This patch adds the source code of helper functions into files
lxc_criu.{h,c} to support LXC checkpoint/restore using CRIU binary. To save
container state, LXC follows the same pattern of QEMU and libxl using a file
with a header with metadata, but as CRIU saves multiple files, it needs to
inserted in a unique file using a type of compression. Using TAR for
instance.
Signed-off-by: Julio Faracco <jcfaracco(a)gmail.com>
---
src/lxc/lxc_criu.c | 405 ++++++++++++++++++++++++++++++++++++++++++++
src/lxc/lxc_criu.h | 50 ++++++
src/lxc/meson.build | 2 +
3 files changed, 457 insertions(+)
create mode 100644 src/lxc/lxc_criu.c
create mode 100644 src/lxc/lxc_criu.h
diff --git a/src/lxc/lxc_criu.c b/src/lxc/lxc_criu.c
new file mode 100644
index 0000000000..a82bd5ffde
--- /dev/null
+++ b/src/lxc/lxc_criu.c
@@ -0,0 +1,405 @@
+/*
+ * lxc_criu.c: wrapper functions for CRIU C API to be used for lxc migration
+ *
+ * Copyright (c) 2021 Red Hat, Inc.
+ *
+ * This library is free software; you can redistribute it and/or
+ * modify it under the terms of the GNU Lesser General Public
+ * License as published by the Free Software Foundation; either
+ * version 2.1 of the License, or (at your option) any later version.
+ *
+ * This library is distributed in the hope that it will be useful,
+ * but WITHOUT ANY WARRANTY; without even the implied warranty of
+ * MERCHANTABILITY or FITNESS FOR A PARTICULAR PURPOSE. See the GNU
+ * Lesser General Public License for more details.
+ *
+ * You should have received a copy of the GNU Lesser General Public
+ * License along with this library.

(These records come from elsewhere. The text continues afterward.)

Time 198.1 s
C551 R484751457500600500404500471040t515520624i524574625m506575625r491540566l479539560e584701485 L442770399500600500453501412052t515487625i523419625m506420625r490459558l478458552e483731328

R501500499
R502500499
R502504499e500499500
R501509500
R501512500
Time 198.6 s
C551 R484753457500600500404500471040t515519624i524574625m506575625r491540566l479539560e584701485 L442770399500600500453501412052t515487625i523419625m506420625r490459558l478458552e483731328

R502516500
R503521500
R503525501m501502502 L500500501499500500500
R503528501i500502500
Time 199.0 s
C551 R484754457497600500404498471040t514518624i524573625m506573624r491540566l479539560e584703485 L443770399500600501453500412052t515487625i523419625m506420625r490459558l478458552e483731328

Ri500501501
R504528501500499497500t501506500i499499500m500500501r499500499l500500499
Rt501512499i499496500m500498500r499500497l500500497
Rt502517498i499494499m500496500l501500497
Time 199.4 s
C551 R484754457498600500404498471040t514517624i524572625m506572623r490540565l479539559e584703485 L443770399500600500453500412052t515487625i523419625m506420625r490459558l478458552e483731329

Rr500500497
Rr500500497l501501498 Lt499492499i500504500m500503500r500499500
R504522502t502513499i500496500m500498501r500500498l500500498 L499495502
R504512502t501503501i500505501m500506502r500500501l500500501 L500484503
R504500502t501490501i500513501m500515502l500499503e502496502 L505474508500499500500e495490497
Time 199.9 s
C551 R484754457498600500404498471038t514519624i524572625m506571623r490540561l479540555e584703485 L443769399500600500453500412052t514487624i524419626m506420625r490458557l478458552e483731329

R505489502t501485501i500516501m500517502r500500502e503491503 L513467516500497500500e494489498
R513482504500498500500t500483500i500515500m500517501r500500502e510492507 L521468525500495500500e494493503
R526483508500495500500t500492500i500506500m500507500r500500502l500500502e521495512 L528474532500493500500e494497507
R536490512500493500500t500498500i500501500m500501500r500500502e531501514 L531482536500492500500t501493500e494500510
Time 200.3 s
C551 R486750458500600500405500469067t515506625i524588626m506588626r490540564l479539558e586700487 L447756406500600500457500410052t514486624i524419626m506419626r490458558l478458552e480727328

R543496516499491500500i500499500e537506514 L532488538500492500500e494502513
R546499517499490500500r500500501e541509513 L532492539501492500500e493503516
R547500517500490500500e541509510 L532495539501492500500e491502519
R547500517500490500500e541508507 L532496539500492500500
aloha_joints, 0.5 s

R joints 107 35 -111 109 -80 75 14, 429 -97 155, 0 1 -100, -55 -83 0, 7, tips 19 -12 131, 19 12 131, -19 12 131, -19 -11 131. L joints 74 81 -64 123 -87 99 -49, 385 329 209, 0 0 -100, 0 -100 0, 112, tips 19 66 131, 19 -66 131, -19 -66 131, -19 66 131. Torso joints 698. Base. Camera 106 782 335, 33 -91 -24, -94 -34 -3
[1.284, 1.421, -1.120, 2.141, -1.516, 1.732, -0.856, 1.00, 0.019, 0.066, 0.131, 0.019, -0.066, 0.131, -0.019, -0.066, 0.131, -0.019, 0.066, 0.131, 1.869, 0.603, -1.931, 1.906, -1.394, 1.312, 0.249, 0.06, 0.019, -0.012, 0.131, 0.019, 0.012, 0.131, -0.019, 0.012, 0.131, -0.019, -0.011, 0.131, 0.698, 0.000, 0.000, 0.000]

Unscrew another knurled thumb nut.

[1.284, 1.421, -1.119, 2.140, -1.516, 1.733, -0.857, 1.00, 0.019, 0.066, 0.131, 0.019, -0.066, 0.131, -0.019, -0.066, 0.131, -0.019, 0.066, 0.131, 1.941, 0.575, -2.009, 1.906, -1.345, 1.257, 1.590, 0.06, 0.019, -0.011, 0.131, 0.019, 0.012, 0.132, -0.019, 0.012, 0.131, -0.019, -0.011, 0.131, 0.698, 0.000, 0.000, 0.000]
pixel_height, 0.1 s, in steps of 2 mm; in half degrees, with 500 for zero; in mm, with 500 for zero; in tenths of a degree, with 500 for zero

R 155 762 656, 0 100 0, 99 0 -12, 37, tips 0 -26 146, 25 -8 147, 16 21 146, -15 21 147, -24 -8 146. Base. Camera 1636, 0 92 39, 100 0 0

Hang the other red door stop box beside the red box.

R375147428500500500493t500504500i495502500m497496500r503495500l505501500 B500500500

If not, see
+ * <
http://www.gnu.org/licenses/>.
+ */
+
+#include <config.h>
+
+#include <fcntl.h>
+#include <sys/stat.h>
+#include <sys/mount.h>
+
+#include "virobject.h"
+#include "virerror.h"
+#include "virlog.h"
+#include "virfile.h"
+#include "vircommand.h"
+#include "virstring.h"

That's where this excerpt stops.